While we cannot stop the process of muscle loss as we get older, we can definitely slow it down. Making a few lifestyle changes such as adding exercise and making conscious changes to our diet can have a pretty big impact on helping our muscles stay strong and healthy. Regular walking is a great place to start, as well as resistance exercises such as light weight lifting or using elastic resistance bands. Alternatively, you could join some group community classes to make it more fun and social.

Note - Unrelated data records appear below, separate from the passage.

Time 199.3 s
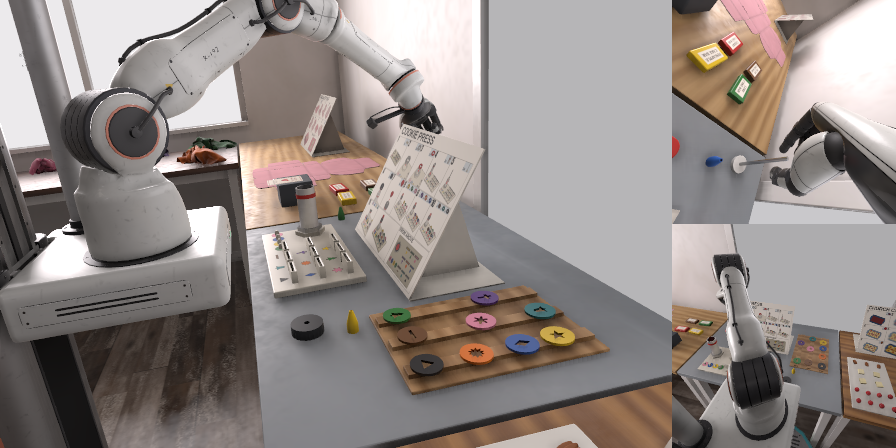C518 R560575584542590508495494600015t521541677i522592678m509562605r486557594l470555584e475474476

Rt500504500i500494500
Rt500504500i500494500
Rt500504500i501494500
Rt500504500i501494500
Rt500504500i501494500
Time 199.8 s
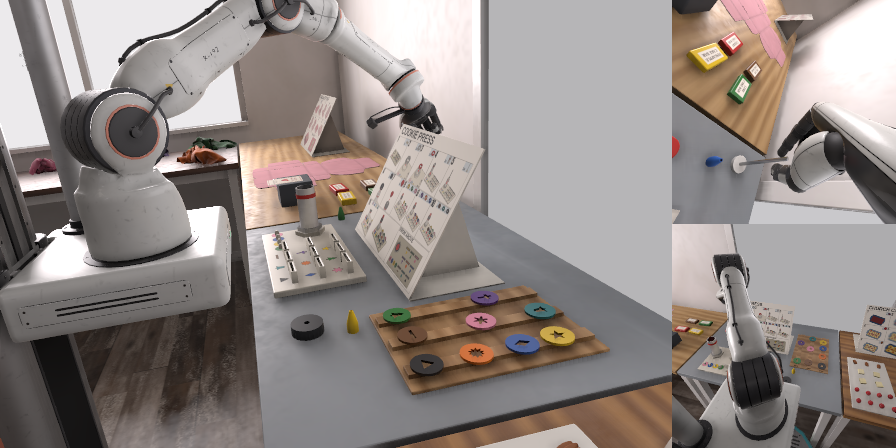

It is important to eat foods that are rich in protein such as lean meats, fish and eggs as these all contribute towards building and maintaining more muscle. Additionally, taking supplements like vitamin D, fish oil and creatine can also benefit our ability to hold more muscle.

Muscle mass is central to the condition of our health, with sarcopenia, sarcopenic obesity (low muscles mass alongside excess fat) and dynapenia (loss of muscle strength) largely impacting a wide range of health conditions, including heart disease, diabetes, frailty and dementia.

It seems that muscle mass plays a protective roll in heart health. Noticeably, amongst those who already have heart disease, the ones with higher levels of muscle mass are more likely to live longer than those with lower muscle mass, who tend to be more at risk of dying prematurely from all causes.

Furthermore, having healthy muscles can protect us from developing diabetes. This is because our muscles use the sugar (created from the food we eat) for energy or to store as glycogen to maintain stable blood sugar levels. This is a vital part of blood sugar control and therefore explains why those with higher muscle mass have a lower chance of getting diabetes.

So, with a few mindful changes to our lifestyles we can improve our quality of life. Adding exercise and being conscious of the food we eat can help slow down the process of muscle loss as we get older, which in turn can have a huge positive benefit to our long-term health.